Va. Beach jury finds condo association guilty of negligence

VIRGINIA BEACH, Va. (WAVY) — A Virginia Beach jury has found board members of a local condominium community guilty of neglecting their responsibilities to condo owners.

The two-day trial brought by Sawgrass condo owners against the Sawgrass Association ended Tuesday night. The board members were found to be negligent of their fiduciary responsibilities, and must pay condo owners $50,000 to cover attorney fees related to the case.

The jury also ruled the an audit of the association’s spending over the last several years.

“The jury said basically we don’t know, the plaintiffs didn’t carry their burden, and they want a professional to go through and do the accounting. That’s what we have. We’re not afraid of any of the results,” said defense attorney Todd Gaynor.

Sawgrass condo owners originally called 10 On Your Side for help after they learned they were no longer allowed to use the pool or tennis courts in their community. The rule caused suspicion because the pool and tennis court were allegedly covered in their monthly condo fees.

10 On Your Side learned the reason behind the rule: the Sawgrass Association was behind in pool fees about $30,000. Owners then wanted to know where their money was going. So, a dozen condo owners banded together to take the current board members to court.

Owners say they have been denied copies of budgets and spending statements from the board. They say the lack of transparency started in 2012 when the new board members took over. Their suit claimed Kim Edwards, Brenda Shaffer and and former board member Lisa Kettner purposely withheld documents. The suit also questioned the board’s spending.

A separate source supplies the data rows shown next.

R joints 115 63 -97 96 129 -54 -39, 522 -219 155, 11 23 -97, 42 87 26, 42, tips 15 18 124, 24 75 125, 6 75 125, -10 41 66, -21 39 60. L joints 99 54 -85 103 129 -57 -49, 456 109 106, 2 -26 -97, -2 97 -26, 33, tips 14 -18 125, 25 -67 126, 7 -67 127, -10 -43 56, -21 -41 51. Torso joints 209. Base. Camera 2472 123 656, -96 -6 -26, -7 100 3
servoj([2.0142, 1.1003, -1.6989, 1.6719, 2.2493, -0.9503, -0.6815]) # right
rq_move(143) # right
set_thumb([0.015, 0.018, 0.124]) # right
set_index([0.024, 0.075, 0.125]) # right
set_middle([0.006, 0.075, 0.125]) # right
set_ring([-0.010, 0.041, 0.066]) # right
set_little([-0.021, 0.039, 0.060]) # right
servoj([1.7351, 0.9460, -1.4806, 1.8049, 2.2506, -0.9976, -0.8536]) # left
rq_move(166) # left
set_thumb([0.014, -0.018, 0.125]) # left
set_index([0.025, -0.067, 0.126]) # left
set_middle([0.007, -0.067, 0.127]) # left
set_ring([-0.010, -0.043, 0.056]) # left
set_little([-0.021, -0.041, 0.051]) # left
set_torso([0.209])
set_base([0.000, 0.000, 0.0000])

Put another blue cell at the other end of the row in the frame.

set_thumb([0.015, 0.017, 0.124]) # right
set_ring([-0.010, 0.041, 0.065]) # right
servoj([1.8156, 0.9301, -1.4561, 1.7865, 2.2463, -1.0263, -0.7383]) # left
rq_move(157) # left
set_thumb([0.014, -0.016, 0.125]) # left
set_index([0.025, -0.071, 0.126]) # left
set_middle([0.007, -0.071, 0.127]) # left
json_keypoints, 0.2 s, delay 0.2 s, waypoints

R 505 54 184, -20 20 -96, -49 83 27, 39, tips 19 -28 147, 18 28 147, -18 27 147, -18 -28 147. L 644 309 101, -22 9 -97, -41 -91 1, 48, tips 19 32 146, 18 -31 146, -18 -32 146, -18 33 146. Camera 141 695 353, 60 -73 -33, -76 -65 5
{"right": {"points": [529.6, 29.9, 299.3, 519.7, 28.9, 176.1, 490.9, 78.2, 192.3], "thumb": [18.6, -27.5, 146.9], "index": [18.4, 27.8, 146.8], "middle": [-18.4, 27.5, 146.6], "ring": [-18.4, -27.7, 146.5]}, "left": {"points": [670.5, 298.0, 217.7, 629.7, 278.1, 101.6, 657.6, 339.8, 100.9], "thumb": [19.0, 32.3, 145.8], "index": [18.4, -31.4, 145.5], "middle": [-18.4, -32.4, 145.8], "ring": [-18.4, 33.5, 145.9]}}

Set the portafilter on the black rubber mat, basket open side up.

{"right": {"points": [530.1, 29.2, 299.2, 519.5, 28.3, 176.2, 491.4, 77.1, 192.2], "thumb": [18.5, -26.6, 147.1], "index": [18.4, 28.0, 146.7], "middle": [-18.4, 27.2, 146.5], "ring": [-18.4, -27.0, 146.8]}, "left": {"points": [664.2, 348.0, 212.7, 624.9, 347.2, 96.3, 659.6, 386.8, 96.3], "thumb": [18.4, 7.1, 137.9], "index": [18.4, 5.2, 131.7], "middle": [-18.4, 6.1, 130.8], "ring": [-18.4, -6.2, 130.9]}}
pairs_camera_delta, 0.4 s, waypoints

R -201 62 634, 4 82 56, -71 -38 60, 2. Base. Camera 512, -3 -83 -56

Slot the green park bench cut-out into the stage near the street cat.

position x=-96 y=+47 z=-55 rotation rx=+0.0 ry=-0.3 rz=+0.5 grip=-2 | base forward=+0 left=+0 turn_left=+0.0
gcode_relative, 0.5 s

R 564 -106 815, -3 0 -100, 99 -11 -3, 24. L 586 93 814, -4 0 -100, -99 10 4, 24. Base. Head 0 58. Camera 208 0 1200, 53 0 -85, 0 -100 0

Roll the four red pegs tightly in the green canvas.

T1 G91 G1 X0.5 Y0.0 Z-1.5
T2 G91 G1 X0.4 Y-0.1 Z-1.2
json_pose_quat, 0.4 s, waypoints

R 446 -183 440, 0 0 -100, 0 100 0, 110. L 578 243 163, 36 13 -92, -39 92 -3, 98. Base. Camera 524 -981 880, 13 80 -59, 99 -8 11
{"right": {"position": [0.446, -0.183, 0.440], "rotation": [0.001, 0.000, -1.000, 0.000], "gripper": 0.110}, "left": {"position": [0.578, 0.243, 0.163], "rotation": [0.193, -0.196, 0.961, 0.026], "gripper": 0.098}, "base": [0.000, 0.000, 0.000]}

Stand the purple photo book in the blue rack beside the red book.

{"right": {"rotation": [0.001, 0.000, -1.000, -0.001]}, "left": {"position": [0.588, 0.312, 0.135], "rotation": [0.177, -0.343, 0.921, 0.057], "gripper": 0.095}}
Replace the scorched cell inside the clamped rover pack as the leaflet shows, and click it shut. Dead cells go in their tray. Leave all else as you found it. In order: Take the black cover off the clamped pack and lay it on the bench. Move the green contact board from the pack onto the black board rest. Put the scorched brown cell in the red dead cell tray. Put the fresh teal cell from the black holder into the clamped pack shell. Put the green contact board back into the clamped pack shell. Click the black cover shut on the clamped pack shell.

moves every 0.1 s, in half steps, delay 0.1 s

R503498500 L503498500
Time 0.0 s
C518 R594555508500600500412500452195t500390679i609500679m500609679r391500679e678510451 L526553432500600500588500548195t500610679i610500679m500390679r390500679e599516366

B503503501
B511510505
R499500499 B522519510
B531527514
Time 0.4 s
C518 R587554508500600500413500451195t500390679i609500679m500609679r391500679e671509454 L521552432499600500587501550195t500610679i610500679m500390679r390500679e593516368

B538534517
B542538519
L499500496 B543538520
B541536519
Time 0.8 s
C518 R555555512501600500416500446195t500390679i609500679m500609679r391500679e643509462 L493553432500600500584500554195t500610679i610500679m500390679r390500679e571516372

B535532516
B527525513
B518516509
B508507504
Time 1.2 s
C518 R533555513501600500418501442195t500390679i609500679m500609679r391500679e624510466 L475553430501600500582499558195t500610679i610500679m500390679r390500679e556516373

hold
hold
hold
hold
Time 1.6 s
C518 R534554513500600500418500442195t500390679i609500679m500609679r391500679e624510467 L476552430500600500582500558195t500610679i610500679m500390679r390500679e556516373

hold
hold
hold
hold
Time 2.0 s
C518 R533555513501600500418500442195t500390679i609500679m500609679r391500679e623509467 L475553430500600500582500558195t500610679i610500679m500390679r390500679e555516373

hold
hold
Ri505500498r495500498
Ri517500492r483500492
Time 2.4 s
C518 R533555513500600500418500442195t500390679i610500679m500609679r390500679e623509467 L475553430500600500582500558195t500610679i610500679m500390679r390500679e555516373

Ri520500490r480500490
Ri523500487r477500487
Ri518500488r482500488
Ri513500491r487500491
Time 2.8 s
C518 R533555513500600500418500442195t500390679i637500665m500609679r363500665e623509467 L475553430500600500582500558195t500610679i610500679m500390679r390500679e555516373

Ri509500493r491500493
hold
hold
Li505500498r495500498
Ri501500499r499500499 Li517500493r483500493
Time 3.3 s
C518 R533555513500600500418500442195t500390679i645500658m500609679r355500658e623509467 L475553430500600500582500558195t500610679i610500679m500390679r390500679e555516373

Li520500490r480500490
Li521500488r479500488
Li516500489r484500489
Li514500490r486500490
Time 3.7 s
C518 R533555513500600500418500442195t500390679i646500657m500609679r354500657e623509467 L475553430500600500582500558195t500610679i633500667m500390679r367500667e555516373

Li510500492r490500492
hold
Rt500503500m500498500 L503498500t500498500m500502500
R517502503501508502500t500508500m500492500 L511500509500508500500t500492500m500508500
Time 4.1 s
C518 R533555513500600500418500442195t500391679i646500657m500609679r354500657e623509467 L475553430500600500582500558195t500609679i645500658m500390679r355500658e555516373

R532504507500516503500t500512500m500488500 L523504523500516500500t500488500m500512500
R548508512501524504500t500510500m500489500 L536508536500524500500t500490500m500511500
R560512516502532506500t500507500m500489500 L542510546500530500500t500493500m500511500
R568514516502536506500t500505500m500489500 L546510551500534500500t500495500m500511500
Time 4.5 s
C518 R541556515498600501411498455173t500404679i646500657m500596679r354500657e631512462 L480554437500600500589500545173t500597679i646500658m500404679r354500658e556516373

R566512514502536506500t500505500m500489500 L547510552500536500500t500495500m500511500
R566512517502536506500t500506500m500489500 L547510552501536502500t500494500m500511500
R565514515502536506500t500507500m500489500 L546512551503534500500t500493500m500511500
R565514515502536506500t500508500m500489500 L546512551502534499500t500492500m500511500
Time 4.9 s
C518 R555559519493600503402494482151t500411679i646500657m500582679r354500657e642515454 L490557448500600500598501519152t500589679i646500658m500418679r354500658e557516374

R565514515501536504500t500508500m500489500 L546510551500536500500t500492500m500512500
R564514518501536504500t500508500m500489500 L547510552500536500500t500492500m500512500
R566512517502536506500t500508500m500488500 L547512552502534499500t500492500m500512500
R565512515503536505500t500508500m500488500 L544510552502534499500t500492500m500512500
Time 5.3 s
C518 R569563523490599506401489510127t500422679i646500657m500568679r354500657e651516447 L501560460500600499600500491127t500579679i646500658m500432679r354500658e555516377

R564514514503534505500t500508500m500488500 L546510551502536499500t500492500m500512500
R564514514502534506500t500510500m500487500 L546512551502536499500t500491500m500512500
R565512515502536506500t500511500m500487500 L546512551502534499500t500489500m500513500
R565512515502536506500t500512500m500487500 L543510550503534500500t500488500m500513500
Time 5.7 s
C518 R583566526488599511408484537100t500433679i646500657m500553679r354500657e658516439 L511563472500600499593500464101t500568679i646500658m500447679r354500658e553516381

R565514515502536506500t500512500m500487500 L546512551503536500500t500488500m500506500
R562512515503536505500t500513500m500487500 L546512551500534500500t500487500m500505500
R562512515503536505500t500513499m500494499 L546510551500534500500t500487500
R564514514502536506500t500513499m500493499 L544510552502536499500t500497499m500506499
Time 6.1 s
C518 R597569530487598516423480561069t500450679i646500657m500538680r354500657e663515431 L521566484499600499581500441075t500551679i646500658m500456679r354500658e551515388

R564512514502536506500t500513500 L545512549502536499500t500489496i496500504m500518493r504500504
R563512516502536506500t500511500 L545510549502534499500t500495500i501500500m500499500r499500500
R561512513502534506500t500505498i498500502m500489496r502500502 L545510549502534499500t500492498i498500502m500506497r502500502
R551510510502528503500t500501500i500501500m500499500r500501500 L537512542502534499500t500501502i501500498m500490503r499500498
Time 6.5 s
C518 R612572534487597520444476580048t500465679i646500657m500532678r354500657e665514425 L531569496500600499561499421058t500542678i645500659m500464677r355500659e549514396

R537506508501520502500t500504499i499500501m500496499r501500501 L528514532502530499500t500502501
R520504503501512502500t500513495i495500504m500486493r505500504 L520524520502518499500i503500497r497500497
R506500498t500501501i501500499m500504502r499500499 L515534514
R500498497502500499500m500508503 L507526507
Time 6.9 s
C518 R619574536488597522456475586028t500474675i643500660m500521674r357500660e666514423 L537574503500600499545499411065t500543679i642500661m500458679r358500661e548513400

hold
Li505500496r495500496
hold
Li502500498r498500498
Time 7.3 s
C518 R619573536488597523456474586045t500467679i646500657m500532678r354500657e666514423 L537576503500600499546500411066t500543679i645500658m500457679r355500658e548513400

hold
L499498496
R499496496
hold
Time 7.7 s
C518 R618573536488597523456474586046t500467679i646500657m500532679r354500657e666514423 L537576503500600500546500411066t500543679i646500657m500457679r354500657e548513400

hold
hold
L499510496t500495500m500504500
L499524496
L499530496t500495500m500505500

“The board’s got to be accountable to the people that is sees over,” said one of the plaintiffs, Pete Sessa. “So far, we’ve had little accountability, and maybe this will change the way things are handled in Sawgrass.”

The attorney for the plaintiffs argued over and over again the fact that his clients asked to see spending reports, but weren’t allowed access to them. The defense worked to discredit the plaintiffs’ witnesses and claimed a former management company didn’t give them documents, so they weren’t able to provide them to the condo owners.

Many of the witnesses said they would have not gone though with the lawsuit if they would have just been given the documents. With the documents the owners could double check to see how their money was being spent.